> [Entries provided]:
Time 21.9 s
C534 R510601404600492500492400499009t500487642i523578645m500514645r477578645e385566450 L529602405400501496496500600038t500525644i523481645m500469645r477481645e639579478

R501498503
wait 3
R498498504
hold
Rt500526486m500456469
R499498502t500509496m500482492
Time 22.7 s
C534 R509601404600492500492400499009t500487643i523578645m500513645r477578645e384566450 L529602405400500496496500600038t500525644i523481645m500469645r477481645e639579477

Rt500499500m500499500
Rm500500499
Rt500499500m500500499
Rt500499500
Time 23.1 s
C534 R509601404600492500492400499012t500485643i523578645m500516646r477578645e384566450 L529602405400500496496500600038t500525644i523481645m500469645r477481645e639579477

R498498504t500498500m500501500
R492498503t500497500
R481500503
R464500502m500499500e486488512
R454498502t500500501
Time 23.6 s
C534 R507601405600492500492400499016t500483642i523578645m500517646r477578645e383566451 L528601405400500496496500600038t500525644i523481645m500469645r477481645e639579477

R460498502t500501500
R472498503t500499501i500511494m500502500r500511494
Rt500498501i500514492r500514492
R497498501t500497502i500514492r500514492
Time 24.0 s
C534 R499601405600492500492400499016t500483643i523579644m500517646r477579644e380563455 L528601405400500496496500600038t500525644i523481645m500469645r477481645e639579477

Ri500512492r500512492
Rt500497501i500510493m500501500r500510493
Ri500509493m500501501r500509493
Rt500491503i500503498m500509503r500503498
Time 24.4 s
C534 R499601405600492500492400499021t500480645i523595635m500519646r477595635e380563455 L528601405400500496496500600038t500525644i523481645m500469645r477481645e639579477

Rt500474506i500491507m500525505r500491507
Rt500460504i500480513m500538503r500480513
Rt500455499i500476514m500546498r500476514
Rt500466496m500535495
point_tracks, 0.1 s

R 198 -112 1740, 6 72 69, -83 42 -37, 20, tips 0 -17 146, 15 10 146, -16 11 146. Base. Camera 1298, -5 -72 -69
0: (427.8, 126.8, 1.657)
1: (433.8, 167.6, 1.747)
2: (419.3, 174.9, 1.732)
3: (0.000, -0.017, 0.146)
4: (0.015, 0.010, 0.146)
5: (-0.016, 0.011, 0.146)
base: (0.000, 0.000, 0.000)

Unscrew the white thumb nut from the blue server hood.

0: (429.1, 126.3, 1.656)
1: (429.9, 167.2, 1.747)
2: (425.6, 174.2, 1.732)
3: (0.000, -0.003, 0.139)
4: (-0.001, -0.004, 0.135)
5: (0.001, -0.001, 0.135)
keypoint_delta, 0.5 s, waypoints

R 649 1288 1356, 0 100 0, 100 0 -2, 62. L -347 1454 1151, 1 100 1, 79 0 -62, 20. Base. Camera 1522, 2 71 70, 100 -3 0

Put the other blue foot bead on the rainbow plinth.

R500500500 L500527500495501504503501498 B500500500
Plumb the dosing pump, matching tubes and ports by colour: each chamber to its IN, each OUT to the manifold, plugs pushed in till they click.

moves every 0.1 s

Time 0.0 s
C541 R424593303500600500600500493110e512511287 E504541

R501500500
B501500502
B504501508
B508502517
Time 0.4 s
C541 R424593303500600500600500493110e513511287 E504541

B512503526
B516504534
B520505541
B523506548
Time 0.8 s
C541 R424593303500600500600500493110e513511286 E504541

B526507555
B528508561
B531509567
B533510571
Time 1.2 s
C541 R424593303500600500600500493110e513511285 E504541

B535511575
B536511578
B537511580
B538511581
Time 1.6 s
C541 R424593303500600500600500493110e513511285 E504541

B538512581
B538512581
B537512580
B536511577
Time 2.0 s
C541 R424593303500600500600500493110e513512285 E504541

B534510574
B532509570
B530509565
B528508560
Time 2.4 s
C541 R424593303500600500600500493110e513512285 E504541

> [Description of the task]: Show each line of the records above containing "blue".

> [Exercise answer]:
Unscrew the white thumb nut from the blue server hood.
Put the other blue foot bead on the rainbow plinth.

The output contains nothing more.